Tim ekspedisi yang sudah sampai di tempat tersebut mulai mengamati candi-candi di sekitar kompleks, termasuk Bayu dan Pratama. Candi yang mereka kunjungi terlebih dahulu adalah Candi Blandongan, memiliki ciri khas arsitektur yang cukup unik, yakni memiliki sejumlah lapisan batu bertingka tinggi, dengan tangga terletak di setiap ujung candi, kemudian terdapat candi inti yang berada di tengah dan menghadap condong 45 derajat ke arah timur laut.
"Candi ini merupakan bangunan bersejarah tertua di Pulau Jawa, mengalahkan Candi Borobudur." ujar Pratama sembari memperhatikan detail ukiran candi tersebut dari dekat.
Bayu mengangguk kecil, ia juga tahu tentang informasi itu.
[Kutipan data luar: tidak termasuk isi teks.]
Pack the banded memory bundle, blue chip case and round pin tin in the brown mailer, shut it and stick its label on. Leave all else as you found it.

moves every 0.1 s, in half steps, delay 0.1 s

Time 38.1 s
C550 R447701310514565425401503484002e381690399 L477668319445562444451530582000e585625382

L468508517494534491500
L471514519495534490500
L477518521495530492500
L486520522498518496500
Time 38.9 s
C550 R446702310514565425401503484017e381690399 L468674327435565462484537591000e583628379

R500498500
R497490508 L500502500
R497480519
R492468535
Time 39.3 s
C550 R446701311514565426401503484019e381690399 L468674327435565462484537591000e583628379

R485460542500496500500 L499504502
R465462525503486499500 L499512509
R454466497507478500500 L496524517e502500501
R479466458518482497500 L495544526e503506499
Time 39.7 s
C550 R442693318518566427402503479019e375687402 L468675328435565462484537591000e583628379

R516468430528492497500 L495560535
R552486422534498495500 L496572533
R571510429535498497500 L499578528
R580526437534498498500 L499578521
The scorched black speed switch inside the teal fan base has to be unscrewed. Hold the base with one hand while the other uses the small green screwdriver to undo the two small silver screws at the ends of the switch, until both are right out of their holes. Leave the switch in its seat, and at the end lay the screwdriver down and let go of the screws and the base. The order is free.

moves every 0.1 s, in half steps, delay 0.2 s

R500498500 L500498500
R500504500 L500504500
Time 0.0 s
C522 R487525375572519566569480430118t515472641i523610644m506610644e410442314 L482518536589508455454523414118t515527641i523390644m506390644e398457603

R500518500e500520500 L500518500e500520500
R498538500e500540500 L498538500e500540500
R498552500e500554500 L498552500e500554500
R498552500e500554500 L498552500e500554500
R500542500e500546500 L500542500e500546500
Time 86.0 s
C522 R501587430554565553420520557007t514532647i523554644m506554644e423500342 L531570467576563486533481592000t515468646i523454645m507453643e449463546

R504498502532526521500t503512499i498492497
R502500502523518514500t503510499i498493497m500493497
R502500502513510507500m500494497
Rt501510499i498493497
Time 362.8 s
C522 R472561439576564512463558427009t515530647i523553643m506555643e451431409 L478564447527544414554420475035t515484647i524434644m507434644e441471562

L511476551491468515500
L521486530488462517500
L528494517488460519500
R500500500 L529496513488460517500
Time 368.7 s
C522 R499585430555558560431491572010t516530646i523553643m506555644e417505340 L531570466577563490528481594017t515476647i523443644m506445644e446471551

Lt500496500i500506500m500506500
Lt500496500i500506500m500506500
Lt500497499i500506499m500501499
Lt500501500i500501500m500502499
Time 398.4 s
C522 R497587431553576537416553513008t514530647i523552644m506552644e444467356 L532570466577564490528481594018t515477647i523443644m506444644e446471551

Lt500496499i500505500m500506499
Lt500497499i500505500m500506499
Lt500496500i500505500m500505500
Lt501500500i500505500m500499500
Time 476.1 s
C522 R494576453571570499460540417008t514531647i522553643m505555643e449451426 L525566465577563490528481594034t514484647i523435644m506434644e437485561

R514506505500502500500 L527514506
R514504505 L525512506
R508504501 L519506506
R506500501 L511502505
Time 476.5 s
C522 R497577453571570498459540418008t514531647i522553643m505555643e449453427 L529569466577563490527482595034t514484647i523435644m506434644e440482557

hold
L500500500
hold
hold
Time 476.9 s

Selisih waktu antara Candi Blandongan dengan Candi Borobudur memang terpaut begitu jauh, Candi Borobudur dibangun ketika Wangsa Syailendra tengah berkuasa pada abad ke-8, reruntuhan candi tersebut ditemukan pada tahun 1814 oleh Thomas Stanford Raffles yang kala itu menjabat sebagai Gubernur Jenderal Inggris. Sedangkan Candi Blandongan diperkirakan sudah berdiri kokoh sejak abad ke-4 saat Kerajaan Tarumanegara memegang dominasi di Pulau Jawa, namun bangunan candi itu baru pertama kali tampak dan dapat digali pada tahun 1996.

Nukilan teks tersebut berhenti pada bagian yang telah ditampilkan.